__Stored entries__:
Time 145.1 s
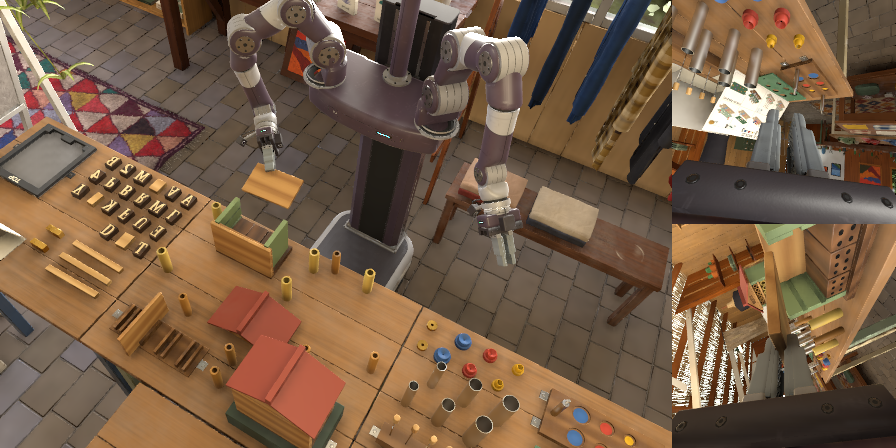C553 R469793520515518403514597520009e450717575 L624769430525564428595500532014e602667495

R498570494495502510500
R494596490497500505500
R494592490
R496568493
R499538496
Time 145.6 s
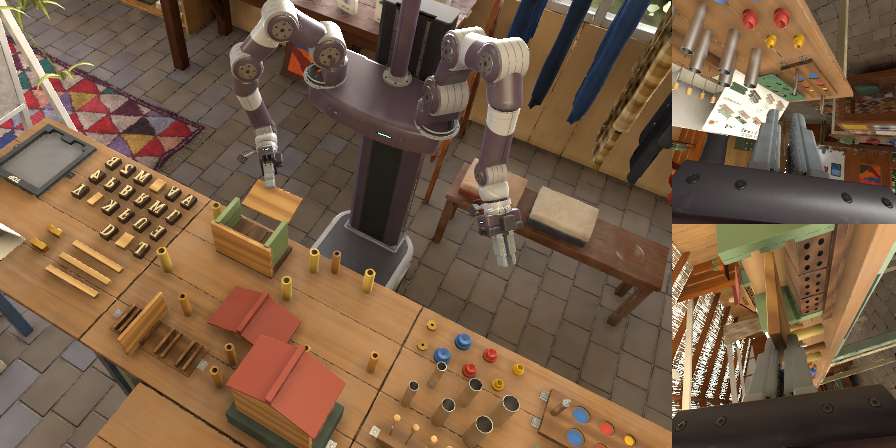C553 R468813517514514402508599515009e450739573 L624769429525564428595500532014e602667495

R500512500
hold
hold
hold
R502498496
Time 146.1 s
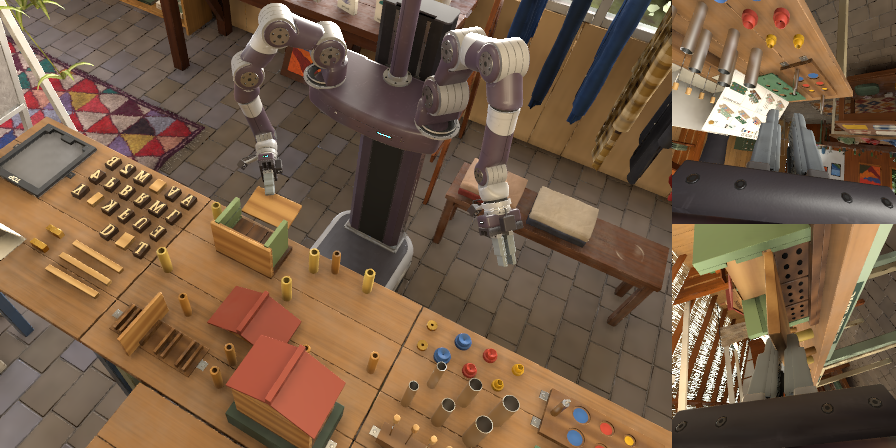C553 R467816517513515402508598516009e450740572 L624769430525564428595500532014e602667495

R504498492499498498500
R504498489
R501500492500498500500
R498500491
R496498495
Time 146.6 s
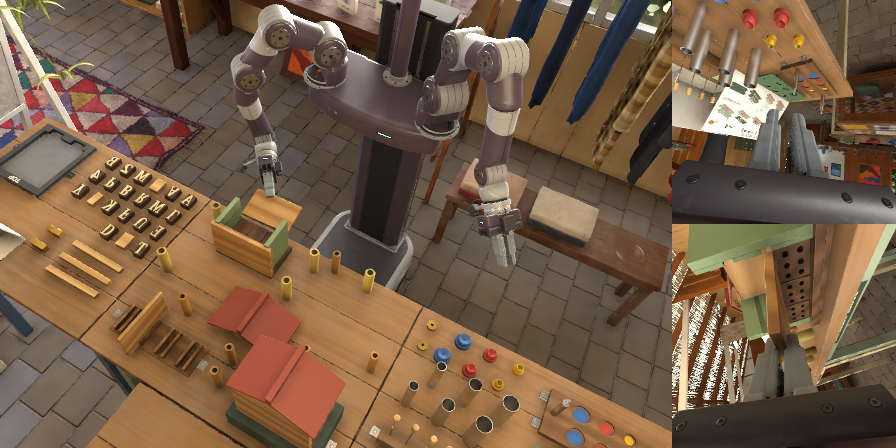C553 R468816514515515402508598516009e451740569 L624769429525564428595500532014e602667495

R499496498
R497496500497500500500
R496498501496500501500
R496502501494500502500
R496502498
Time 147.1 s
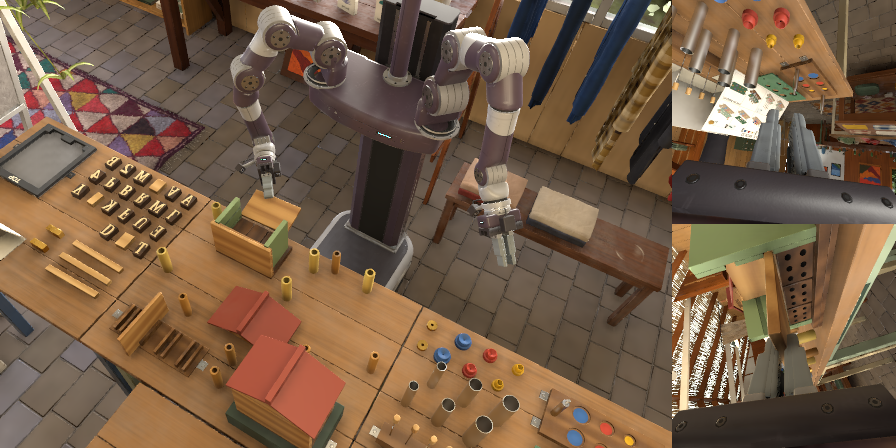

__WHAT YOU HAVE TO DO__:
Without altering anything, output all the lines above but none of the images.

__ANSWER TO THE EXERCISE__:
Time 145.1 s
C553 R469793520515518403514597520009e450717575 L624769430525564428595500532014e602667495

R498570494495502510500
R494596490497500505500
R494592490
R496568493
R499538496
Time 145.6 s
C553 R468813517514514402508599515009e450739573 L624769429525564428595500532014e602667495

R500512500
hold
hold
hold
R502498496
Time 146.1 s
C553 R467816517513515402508598516009e450740572 L624769430525564428595500532014e602667495

R504498492499498498500
R504498489
R501500492500498500500
R498500491
R496498495
Time 146.6 s
C553 R468816514515515402508598516009e451740569 L624769429525564428595500532014e602667495

R499496498
R497496500497500500500
R496498501496500501500
R496502501494500502500
R496502498
Time 147.1 s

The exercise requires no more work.